Пока что не найдено выдающегося гена или набора генов, характерного для деревьев, как и какого-то определённого свойства генов. Сложность? Нет: дупликация генов (которую часто используют как признак сложности) присутствует по всему царству растений. Размер генома? Нет: самые крупные и самые мелкие по размеру геномы встречаются у травянистых растений (Paris japonica и Genlisea tuberosa соответственно – первое представляет собой эффектное растение с белыми цветами, а второе – крохотного хищника, который ловит и есть простейших).
Беседа с Ниалом подтвердила, что древовидность, вероятно, больше зависит от того, какие гены включены, чем от того, какие гены присутствуют в геноме. «С точки зрения генома, у деревьев, в общем-то, есть практически всё то же самое, что и у трав, — сказал он. – Деревья большие, имеют древесину, могут добывать воду из земли и доставлять её высоко. Но не видно никакой особенной биологии, которая бы отделяла дерево от травы».

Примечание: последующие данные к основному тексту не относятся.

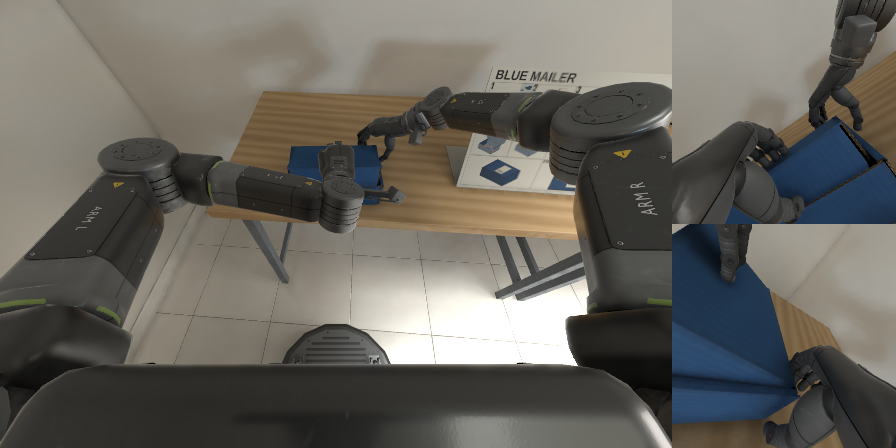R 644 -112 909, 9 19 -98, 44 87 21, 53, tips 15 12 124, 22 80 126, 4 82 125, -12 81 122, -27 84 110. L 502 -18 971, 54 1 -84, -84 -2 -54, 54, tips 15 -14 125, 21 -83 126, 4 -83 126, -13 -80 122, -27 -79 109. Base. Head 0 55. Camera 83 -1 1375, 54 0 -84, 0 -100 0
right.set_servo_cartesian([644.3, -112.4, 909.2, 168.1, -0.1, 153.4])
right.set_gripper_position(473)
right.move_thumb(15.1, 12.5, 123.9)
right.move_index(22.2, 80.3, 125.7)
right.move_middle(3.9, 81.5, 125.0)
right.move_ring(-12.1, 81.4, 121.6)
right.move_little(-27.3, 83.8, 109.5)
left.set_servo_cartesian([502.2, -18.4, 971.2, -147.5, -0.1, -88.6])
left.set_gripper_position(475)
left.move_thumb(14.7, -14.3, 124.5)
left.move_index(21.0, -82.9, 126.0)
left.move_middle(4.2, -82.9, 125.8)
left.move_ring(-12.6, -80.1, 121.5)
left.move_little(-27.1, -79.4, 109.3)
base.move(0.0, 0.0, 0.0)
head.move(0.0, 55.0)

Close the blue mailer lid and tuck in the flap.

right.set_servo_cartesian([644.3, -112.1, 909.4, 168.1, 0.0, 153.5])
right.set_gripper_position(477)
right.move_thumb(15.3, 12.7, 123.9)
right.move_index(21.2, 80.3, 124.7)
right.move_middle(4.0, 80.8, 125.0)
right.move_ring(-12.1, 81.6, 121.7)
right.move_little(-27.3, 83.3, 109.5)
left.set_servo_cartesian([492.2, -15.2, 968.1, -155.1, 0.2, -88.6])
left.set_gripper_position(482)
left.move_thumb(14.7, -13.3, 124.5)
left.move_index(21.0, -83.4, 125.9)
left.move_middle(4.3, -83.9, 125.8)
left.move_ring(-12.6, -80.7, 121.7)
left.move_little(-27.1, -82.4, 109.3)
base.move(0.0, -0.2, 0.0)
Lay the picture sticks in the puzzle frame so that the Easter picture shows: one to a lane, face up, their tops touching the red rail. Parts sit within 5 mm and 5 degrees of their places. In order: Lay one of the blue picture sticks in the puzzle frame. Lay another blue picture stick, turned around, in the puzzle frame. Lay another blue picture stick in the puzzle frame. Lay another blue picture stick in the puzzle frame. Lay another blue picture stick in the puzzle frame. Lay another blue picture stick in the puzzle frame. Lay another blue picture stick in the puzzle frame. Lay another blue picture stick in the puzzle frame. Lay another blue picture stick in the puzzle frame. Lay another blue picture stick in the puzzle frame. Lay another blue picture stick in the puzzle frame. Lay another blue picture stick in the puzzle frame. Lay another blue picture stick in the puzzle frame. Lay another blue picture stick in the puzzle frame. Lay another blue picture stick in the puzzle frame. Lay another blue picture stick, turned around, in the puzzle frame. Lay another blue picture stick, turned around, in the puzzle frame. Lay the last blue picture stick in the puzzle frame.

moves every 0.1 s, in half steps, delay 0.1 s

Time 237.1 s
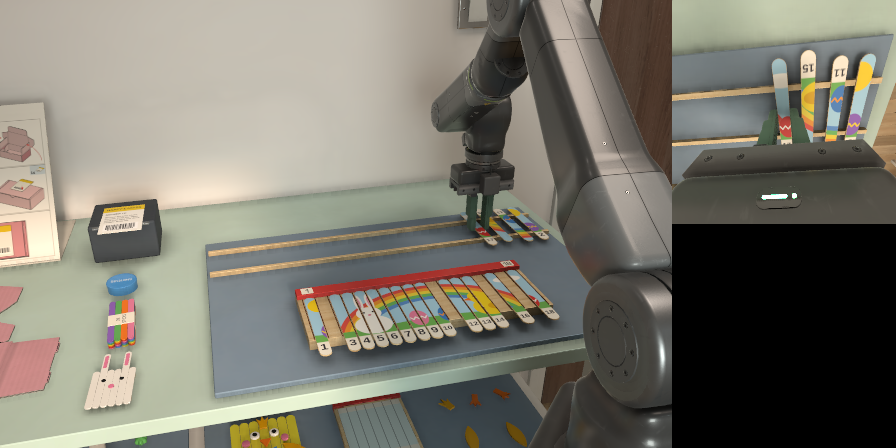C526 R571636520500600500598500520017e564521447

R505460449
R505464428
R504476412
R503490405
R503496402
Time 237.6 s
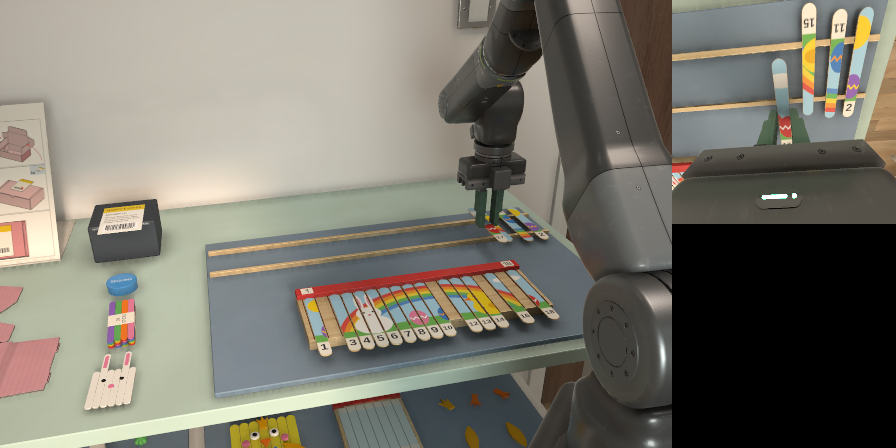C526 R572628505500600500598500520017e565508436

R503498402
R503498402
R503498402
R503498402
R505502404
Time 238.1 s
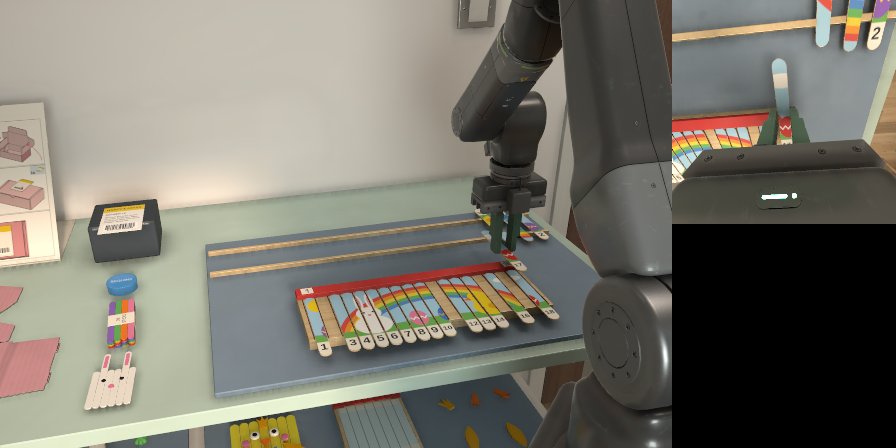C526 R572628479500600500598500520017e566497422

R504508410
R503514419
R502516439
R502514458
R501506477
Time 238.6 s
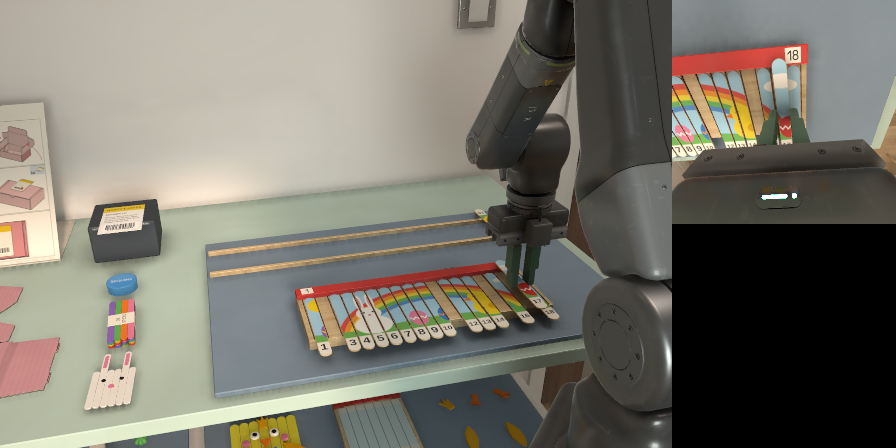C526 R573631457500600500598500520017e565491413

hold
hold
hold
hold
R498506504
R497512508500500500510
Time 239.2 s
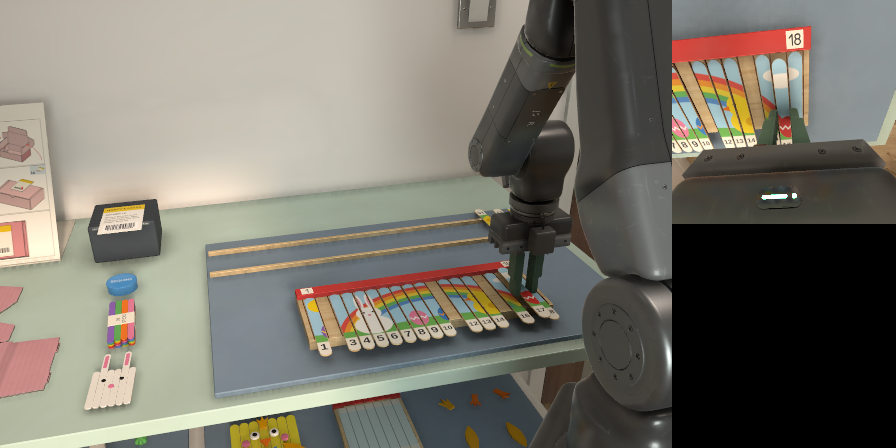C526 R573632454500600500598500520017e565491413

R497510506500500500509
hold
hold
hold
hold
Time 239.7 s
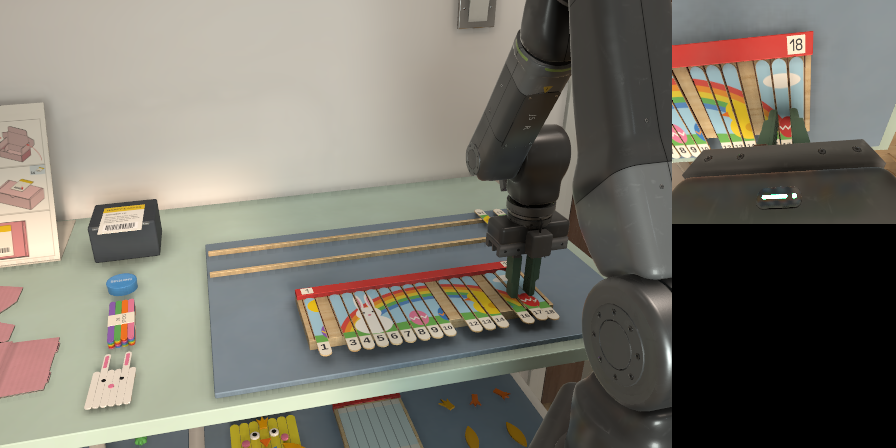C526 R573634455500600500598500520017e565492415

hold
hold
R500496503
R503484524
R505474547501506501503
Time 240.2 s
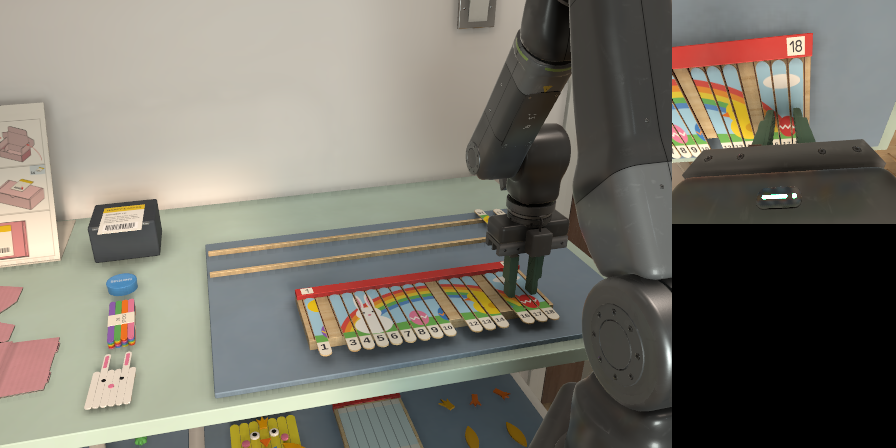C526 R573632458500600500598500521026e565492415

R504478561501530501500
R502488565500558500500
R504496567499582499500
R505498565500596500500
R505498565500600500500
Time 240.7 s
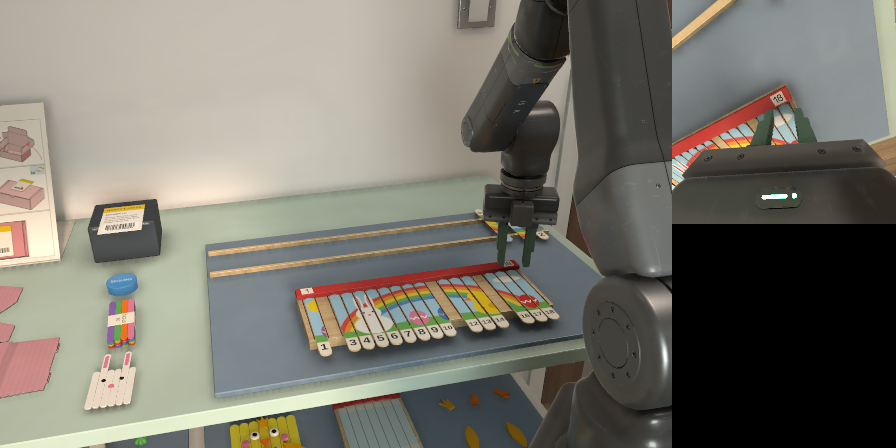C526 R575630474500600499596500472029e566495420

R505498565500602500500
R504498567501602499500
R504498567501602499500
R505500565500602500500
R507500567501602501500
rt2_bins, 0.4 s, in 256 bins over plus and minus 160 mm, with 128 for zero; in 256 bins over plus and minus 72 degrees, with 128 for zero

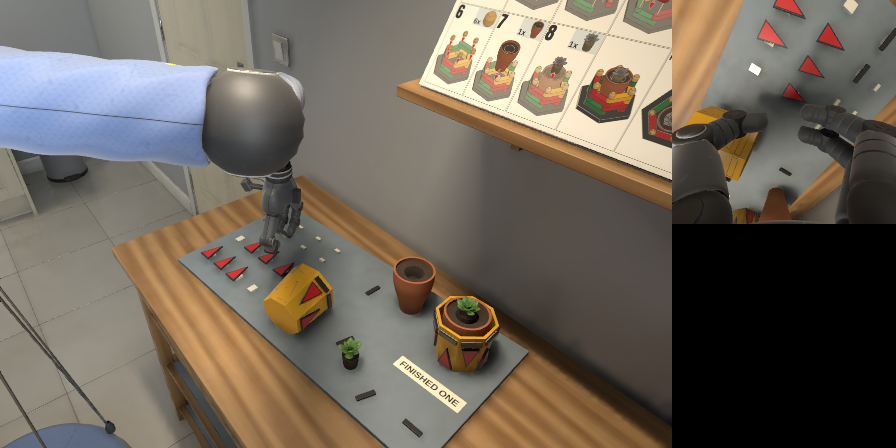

Но, несмотря на трудности классификации, у принадлежности к деревьям есть неоспоримые преимущества. Это позволяет растениям пользоваться высотой, где они могут поглощать солнечный свет и распространять пыльцу и семена, не подвергаясь таким препятствиям, какие испытывают их родственники, растущие близко от земли. Поэтому, возможно пора начать думать о слове «дерево», как о глаголе, а не как о существительном – «деревить» или «деревянить». Это стратегия, способ существования, вроде плавания или полётов, хотя с нашей точки зрения, он и происходит очень медленно. «Деревить» без определённой финишной черты – пока топор, паразит или молния Дня благодарения не уничтожит тебя.